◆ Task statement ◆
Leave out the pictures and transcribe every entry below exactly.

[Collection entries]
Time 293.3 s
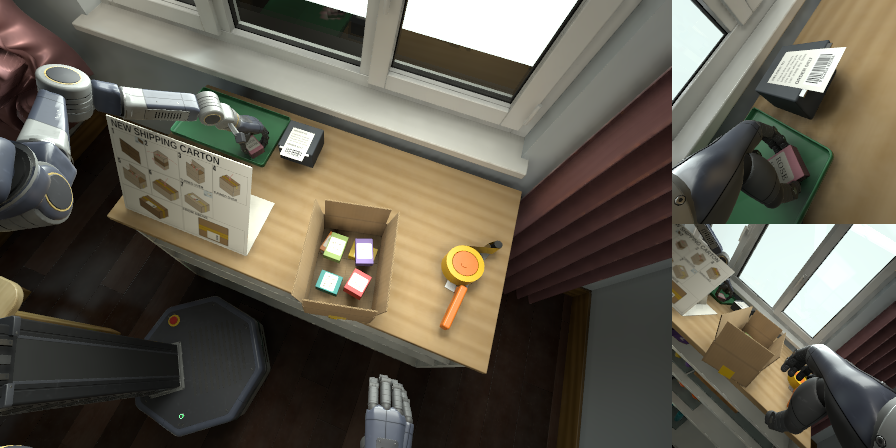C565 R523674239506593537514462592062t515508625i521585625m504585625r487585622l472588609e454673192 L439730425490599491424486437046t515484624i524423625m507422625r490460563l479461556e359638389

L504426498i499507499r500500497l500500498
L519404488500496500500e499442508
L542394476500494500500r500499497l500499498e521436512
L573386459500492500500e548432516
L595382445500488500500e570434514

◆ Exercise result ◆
Time 293.3 s
C565 R523674239506593537514462592062t515508625i521585625m504585625r487585622l472588609e454673192 L439730425490599491424486437046t515484624i524423625m507422625r490460563l479461556e359638389

L504426498i499507499r500500497l500500498
L519404488500496500500e499442508
L542394476500494500500r500499497l500499498e521436512
L573386459500492500500e548432516
L595382445500488500500e570434514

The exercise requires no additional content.